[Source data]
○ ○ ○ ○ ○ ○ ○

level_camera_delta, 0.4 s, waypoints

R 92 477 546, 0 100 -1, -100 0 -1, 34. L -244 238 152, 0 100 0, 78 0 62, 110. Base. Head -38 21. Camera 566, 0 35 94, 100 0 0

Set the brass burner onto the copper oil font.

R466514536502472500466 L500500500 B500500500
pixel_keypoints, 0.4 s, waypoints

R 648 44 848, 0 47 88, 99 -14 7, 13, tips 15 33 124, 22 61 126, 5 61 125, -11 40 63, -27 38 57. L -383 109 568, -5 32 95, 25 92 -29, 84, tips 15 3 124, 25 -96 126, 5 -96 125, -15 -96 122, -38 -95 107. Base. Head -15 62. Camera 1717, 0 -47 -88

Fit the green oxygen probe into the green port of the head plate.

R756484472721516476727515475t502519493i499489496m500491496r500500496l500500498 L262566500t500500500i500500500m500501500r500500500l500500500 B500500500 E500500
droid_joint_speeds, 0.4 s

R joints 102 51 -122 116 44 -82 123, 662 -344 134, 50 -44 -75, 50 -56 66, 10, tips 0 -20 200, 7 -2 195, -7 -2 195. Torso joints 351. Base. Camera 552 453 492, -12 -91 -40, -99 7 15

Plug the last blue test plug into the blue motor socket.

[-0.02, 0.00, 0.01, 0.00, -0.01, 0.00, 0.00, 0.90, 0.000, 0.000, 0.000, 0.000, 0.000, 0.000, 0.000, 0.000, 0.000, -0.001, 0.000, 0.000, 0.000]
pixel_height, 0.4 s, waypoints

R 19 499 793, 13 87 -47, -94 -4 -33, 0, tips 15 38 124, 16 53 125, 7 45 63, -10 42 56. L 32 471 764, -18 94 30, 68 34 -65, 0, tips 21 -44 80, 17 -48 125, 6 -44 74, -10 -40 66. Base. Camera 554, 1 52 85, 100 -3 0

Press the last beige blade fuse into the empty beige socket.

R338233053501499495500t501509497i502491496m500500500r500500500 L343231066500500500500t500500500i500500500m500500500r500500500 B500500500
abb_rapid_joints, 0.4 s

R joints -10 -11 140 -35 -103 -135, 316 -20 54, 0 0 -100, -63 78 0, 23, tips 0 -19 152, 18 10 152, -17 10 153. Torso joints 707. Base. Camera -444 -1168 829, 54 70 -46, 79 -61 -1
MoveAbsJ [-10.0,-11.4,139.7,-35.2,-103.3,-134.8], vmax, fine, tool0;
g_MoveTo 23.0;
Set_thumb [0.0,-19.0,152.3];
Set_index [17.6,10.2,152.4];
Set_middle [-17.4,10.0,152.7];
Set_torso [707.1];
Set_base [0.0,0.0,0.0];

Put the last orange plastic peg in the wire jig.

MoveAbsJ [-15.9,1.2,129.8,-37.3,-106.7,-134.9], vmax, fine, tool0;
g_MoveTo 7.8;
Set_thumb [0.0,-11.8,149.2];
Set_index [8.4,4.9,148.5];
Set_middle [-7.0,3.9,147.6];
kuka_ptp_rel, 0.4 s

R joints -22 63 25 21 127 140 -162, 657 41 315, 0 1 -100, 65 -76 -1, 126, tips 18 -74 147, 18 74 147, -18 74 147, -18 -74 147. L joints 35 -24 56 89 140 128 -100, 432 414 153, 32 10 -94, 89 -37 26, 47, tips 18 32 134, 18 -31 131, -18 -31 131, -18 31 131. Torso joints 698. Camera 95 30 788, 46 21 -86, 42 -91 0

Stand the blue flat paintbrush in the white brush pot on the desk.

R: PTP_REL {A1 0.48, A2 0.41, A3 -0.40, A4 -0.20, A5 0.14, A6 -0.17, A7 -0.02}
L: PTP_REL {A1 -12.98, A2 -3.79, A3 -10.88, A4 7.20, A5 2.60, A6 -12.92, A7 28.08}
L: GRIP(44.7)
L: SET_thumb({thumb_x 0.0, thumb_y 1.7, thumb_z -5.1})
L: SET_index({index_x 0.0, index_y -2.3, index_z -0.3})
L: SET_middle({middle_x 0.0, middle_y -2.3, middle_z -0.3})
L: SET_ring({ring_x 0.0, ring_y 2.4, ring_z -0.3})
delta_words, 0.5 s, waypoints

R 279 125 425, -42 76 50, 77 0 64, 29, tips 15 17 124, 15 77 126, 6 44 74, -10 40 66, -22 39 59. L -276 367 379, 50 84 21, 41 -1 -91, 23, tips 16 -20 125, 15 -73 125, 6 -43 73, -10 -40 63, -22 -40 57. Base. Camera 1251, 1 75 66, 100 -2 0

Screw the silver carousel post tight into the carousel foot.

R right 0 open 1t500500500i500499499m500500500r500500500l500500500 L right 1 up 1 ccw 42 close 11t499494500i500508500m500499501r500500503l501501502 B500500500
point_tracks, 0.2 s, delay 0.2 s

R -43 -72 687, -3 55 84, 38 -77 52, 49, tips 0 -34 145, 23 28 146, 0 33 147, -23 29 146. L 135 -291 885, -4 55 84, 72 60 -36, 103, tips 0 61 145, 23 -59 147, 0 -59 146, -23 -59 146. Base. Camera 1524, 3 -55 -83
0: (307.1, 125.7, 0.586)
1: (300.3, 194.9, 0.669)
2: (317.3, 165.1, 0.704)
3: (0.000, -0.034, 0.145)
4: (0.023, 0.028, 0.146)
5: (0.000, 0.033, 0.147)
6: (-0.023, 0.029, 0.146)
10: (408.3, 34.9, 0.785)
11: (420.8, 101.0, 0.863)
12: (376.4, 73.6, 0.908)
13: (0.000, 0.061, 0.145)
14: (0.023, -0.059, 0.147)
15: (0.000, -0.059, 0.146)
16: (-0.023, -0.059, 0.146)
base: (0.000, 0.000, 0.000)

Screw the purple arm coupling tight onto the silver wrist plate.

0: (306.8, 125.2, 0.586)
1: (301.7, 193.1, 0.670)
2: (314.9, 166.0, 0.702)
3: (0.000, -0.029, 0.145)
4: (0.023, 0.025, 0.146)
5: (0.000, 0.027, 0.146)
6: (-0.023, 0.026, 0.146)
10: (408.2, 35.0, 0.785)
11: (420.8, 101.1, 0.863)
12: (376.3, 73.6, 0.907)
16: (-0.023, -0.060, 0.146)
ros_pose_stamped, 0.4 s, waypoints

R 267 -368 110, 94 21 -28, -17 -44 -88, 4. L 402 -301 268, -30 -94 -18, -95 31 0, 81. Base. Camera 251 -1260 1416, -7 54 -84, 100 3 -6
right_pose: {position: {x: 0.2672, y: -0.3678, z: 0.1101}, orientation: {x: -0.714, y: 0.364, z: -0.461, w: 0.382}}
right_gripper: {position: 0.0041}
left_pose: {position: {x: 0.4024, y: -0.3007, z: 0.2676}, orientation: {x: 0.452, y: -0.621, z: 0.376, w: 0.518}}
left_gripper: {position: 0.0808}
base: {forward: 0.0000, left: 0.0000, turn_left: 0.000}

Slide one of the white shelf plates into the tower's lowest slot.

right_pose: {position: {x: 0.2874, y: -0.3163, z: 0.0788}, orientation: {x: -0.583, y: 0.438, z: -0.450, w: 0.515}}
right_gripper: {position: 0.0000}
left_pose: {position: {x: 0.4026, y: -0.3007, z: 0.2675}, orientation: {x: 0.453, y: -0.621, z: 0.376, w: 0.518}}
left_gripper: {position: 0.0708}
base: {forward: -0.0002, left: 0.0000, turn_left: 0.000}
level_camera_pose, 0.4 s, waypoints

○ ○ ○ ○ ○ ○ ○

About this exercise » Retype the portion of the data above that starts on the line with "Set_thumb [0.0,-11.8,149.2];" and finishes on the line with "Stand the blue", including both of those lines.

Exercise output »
Set_thumb [0.0,-11.8,149.2];
Set_index [8.4,4.9,148.5];
Set_middle [-7.0,3.9,147.6];
kuka_ptp_rel, 0.4 s

R joints -22 63 25 21 127 140 -162, 657 41 315, 0 1 -100, 65 -76 -1, 126, tips 18 -74 147, 18 74 147, -18 74 147, -18 -74 147. L joints 35 -24 56 89 140 128 -100, 432 414 153, 32 10 -94, 89 -37 26, 47, tips 18 32 134, 18 -31 131, -18 -31 131, -18 31 131. Torso joints 698. Camera 95 30 788, 46 21 -86, 42 -91 0

Stand the blue flat paintbrush in the white brush pot on the desk.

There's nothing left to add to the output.